前検入りする寺田千恵(左)と田口節子
前検入りする寺田千恵(左)と田口節子

◆プレミアムG1第27回マスターズチャンピオン(20日・ボートレース宮島・前検日)

 シリーズを盛り上げるのは、岡山支部の女子レーサー2人だ。9年連続9度目の出場となる寺田千恵(57)は3月に通算2400勝を達成。しかし、今大会は過去8度の出場で予選突破が一度もない。引き当てたエンジンは2連対率25・9%の14号機。「普通かな。スタートは少し速い感じがしたけど、下がる感じではなかったですよ」と前を向いた。

 今やボートレース人気の大きな一翼を担うようになった女子選手。かつては技量不足などの面が強調され、不遇の時代もあった。それでも、長く先頭で引っ張ってきたレジェンドは「女子2人っていうのは全然意識しないですよ。男の選手が多いのも慣れましたし」と笑顔を貫く。女子選手の“代表”として、悲願の予選突破へ「色々点検しながらやっていきます」と誓いを立てた。

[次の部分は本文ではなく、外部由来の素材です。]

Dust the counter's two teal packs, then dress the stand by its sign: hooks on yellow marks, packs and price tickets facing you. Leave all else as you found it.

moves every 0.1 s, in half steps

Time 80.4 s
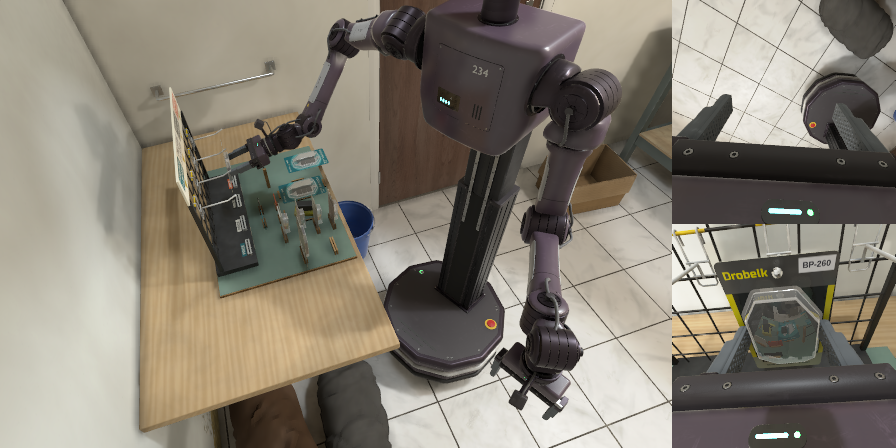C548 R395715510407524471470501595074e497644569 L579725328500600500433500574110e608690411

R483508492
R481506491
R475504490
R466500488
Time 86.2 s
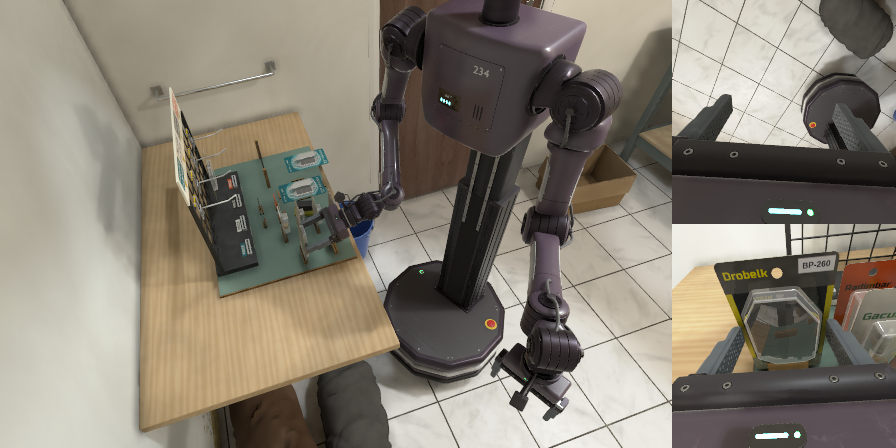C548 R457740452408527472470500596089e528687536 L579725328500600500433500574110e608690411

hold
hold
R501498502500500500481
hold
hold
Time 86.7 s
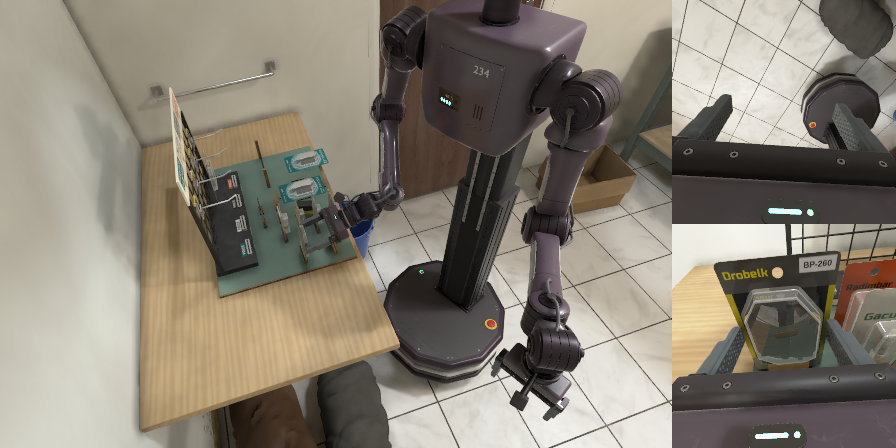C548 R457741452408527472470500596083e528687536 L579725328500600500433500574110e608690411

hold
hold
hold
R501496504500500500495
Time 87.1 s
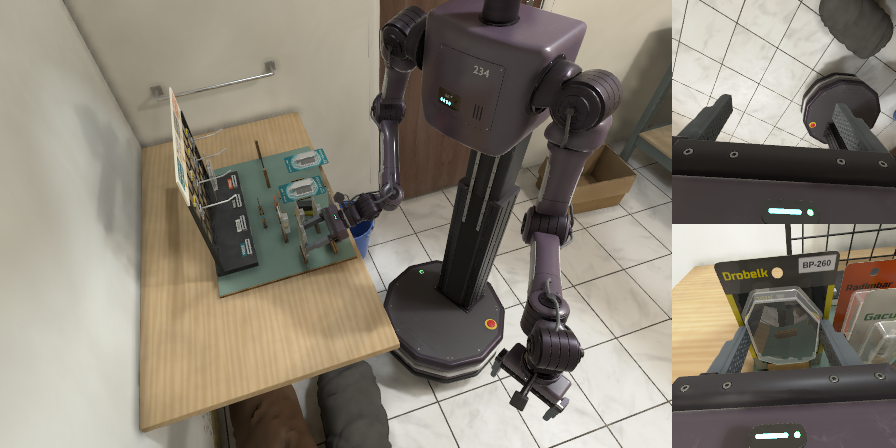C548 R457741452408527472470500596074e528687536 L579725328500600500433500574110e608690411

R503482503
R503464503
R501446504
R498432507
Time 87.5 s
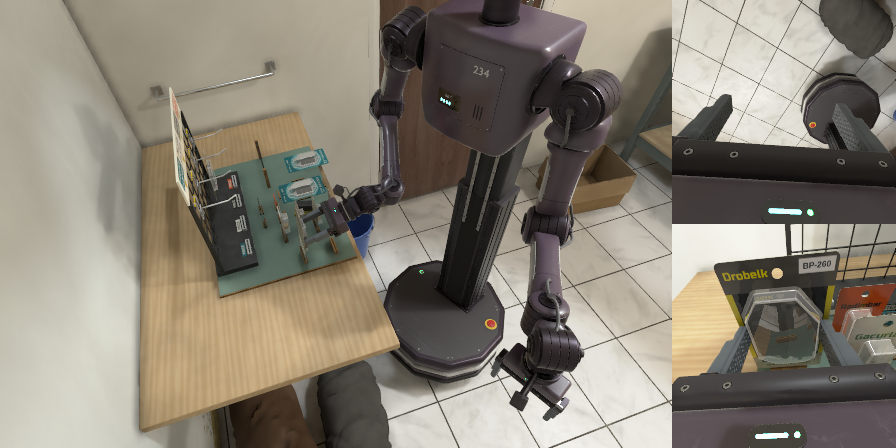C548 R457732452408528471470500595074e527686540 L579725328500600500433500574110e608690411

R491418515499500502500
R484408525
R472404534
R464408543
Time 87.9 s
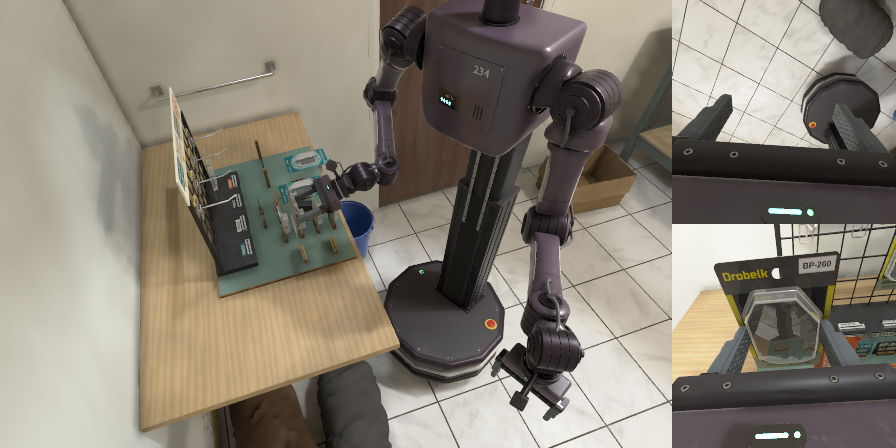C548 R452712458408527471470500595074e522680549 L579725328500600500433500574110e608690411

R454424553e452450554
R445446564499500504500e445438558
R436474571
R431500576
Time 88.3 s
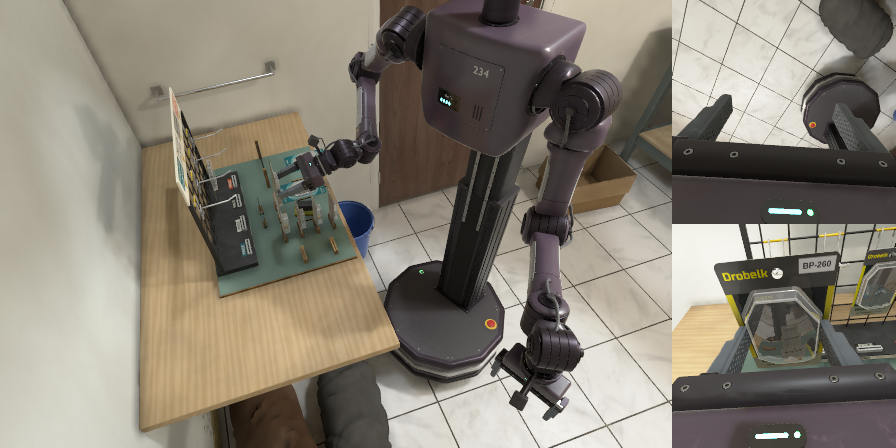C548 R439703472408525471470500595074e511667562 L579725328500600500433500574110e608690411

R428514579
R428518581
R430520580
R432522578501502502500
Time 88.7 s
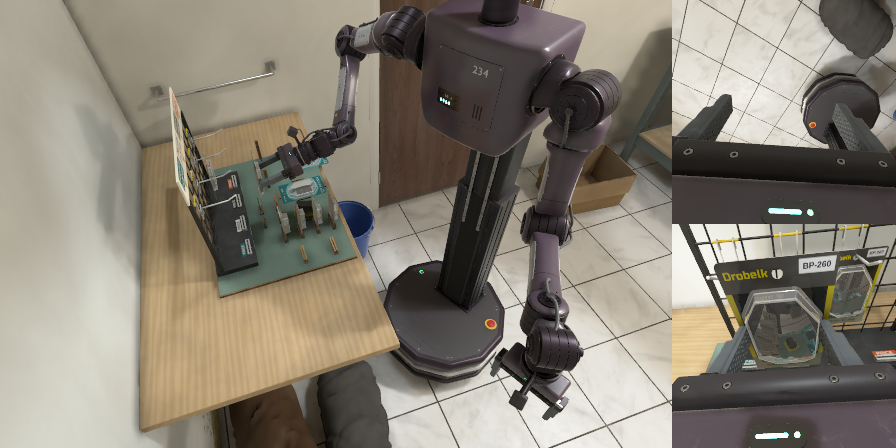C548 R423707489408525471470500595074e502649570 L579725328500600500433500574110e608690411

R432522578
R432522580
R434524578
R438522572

 今年1月に45歳となった田口節子はマスターズチャンピオン初出場。21、22年のクイーンズクライマックス連覇を含め、オール女子戦で4度のG1制覇実績を誇る。前検日はバタバタした様子で「時間がなく片面だけしかペラを叩けなかったので重かったです」と威勢は良くないが、「まだ明日(21日)は初日ですよね。初めてのマスターズとか意識せずに頑張ります」と気合を入れ直した。男子選手顔負けの自在ハンドルで、新たな旋風を巻き起こす。